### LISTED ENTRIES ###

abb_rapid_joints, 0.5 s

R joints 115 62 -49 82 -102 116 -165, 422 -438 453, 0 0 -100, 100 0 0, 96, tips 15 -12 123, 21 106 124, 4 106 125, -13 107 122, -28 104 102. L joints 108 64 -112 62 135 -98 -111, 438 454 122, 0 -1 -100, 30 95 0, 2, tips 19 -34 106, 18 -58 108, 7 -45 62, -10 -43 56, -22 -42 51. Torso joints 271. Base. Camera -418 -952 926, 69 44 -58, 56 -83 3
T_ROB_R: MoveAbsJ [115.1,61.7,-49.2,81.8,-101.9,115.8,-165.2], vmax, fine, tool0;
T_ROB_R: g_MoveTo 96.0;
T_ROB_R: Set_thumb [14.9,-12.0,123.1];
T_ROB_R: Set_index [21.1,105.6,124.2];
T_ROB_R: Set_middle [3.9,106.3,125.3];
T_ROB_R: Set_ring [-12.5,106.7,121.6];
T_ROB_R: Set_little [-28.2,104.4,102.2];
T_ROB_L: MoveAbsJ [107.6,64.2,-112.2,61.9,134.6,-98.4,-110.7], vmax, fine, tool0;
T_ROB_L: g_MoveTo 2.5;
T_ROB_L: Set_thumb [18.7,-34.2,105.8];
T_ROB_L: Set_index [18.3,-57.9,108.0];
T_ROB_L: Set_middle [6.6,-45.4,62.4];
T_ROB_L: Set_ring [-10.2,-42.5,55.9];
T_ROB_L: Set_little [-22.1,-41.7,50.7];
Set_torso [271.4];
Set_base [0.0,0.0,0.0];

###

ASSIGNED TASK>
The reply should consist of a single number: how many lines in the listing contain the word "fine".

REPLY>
2